We have a choice here. Do we try to deal with the scale of this challenge on our own in isolation or do we try to do it with friends and partners within the European Union? As with all the big international challenges, a collective approach protects the small countries. Ireland has been protected on many occasions by that EU that many of the Members opposite have chosen to try to demonise this evening. People quickly forget how we were protected by France and Germany and many others, through the Covid years. People forget very quickly how the European Commission ensured that small countries like Ireland got Covid vaccines rather than them only flowing into the bigger and more powerful countries. People quickly forget how this country has been transformed on the back of EU membership, working in a Common Market across the European Union through my lifetime and the lifetime of many in this House.

Ireland displayed a very real role in the negotiation and design of this EU migration and asylum pact, just like it has done on other big policies that we have shared and agreed within the European Union. It is not perfect, but there is no perfect solution when it comes to trying to deal with the challenge and scale of migration we are seeing today. This represents a significant improvement in terms of the certainty and predictability that it will bring for the future. It will make changes like, for example, a new asylum procedures regulation. For the first time, this delivers a common procedure for international protection applicants across the EU. In other words, every country is going to do the same thing. That will bring a consistency of approach that will be hugely valuable for a country like ours. The procedure contains four elements. There is a mandatory borders procedure. This means that people who come here and may have destroyed documentation or are seen as high risk for a number of reasons, will be taken to a separate designated location for their applications to be processed. There will be an accelerated procedure for people who have come from safe countries of origin, so that we can make decisions with a turnaround time of no more than three months. There will be an inadmissibility procedure in the case of people who have already been granted asylum somewhere else in the European Union but have chosen to move on and come to Ireland. A decision will be made within two months for that category of person. Let us not forget that the majority of people who come to Ireland come through other countries first, whether that is the UK or other EU countries. There will be a so-called ordinary procedure, which is what we do for most applications today, whereby a decision will be required within six months. Of course, the Minister, Deputy McEntee, and the Government are putting the resources in place to try to get there, regardless of this migration pact.

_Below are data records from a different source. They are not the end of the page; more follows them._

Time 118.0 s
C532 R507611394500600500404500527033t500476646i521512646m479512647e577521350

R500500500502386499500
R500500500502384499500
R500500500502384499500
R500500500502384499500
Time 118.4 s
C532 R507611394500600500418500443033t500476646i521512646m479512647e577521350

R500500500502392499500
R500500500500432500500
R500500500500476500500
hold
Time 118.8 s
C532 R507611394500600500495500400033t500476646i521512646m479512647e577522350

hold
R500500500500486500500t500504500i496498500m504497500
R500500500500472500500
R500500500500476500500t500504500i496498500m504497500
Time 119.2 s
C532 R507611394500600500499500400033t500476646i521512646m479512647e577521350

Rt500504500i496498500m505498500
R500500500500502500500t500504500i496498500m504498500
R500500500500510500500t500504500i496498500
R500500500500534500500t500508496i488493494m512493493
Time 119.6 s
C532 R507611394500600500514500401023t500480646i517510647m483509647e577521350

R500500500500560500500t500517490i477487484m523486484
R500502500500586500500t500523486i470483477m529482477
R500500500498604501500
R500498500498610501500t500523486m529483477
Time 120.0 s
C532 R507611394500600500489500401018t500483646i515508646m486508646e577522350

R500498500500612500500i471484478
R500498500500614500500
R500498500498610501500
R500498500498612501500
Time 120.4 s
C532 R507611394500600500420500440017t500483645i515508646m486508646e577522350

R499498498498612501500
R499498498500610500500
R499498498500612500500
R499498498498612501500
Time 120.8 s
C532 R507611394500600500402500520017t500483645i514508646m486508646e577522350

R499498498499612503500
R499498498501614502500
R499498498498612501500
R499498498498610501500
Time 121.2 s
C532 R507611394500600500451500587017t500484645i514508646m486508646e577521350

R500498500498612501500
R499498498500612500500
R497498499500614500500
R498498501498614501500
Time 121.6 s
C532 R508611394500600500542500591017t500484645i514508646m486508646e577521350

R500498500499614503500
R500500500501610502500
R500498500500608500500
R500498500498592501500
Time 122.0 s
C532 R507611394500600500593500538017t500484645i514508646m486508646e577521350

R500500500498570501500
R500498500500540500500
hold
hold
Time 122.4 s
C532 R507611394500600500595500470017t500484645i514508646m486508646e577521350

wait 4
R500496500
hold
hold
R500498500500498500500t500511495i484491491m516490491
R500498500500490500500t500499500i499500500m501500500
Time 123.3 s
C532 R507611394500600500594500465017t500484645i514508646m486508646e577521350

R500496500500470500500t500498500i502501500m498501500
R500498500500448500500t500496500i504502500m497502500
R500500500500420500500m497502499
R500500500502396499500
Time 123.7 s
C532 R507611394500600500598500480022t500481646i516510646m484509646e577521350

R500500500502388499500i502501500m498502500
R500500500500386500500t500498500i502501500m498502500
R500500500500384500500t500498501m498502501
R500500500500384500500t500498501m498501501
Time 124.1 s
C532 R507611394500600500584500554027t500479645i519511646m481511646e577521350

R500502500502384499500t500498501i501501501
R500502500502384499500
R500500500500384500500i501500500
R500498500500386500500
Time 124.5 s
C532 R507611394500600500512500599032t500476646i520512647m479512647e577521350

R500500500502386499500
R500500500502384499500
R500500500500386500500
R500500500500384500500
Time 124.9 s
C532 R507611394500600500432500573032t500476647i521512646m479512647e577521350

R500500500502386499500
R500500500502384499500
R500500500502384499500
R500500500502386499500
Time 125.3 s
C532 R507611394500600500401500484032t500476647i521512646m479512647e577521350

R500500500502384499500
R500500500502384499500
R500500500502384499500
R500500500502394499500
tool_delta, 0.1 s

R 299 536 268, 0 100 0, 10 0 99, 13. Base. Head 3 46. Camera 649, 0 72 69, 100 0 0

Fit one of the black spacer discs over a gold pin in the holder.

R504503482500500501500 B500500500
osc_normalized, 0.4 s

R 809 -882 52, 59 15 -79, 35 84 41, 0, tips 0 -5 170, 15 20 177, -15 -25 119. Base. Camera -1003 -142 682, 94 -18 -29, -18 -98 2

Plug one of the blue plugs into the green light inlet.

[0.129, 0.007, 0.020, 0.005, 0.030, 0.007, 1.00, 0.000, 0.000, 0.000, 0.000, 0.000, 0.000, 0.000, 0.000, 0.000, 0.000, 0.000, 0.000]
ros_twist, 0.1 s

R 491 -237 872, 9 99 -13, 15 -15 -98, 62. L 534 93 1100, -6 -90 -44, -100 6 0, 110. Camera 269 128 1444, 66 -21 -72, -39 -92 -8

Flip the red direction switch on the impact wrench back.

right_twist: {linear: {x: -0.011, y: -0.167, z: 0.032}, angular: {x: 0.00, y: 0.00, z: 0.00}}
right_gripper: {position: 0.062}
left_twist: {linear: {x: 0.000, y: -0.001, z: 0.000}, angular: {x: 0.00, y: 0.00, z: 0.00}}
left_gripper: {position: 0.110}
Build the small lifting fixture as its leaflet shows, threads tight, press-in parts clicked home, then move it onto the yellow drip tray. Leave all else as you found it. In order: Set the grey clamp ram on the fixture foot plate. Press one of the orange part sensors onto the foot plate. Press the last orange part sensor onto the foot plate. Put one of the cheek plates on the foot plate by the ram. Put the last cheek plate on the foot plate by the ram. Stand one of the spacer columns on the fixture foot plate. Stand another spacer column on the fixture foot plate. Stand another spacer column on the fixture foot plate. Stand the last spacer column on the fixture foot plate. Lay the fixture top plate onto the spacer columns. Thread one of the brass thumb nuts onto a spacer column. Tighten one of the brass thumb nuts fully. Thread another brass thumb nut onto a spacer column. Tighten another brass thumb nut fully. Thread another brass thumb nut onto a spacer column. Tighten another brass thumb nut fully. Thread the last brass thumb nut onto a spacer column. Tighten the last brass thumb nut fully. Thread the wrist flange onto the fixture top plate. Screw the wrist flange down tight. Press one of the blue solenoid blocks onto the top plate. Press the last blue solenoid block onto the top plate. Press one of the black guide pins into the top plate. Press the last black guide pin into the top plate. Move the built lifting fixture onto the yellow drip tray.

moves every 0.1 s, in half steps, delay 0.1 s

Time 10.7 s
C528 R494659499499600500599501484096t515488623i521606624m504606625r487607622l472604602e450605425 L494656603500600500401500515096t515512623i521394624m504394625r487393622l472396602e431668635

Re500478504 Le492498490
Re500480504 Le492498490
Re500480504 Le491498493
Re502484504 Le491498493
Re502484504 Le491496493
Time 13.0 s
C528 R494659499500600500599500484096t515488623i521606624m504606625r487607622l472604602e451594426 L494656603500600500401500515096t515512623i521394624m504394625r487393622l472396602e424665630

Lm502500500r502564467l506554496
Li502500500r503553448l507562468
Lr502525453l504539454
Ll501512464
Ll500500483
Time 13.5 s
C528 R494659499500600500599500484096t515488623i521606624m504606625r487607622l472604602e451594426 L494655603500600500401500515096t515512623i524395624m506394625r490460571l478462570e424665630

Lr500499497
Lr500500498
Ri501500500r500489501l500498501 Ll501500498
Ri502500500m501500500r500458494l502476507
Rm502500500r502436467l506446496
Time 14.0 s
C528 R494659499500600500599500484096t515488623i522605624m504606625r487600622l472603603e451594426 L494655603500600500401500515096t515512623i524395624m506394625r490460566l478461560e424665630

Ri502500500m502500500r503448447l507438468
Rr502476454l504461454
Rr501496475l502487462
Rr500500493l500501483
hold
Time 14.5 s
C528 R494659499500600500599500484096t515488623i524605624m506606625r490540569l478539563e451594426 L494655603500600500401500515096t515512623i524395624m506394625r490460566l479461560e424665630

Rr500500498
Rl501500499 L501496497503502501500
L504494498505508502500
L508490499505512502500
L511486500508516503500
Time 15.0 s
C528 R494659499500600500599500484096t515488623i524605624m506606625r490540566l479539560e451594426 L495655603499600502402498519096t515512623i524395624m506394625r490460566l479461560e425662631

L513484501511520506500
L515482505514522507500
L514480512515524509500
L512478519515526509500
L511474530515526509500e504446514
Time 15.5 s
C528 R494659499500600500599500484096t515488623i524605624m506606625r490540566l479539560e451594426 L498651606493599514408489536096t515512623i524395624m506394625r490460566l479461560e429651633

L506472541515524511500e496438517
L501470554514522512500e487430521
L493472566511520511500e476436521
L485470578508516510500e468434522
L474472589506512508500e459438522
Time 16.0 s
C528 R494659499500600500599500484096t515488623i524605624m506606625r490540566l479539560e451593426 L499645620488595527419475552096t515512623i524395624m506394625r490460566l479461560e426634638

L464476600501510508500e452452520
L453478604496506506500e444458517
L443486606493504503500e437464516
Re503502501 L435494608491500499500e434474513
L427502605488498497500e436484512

There will also be an asylum and migration management regulation. This will replace the Dublin III regulation. It will reduce timeframes for determining which member state is responsible for processing an application. If people come to Ireland via other EU countries, we will now have a system that actually works to be able to return them to the EU country to which they first arrived. This will be hugely valuable to Ireland but we cannot avail of it if we do not opt into this pact.

There will be a new solidarity mechanism, which many people have exaggerated the effect of. I encourage people to inform themselves in terms of what Ireland is actually being asked to do, which is pretty modest, in the bigger scheme of things. The choice is clear. On the one hand, isolation, going it alone, taking all the risk that comes from that when we know that our closest neighbour, with all of its resources, population and influence has been unable to manage the migration question and it now dominates politics there. On the other hand, we can choose to try to do this as a collective within the European Union - after two or three years of negotiation which we have been involved in - to try to make sure that we have a common standard with realism across the European Union.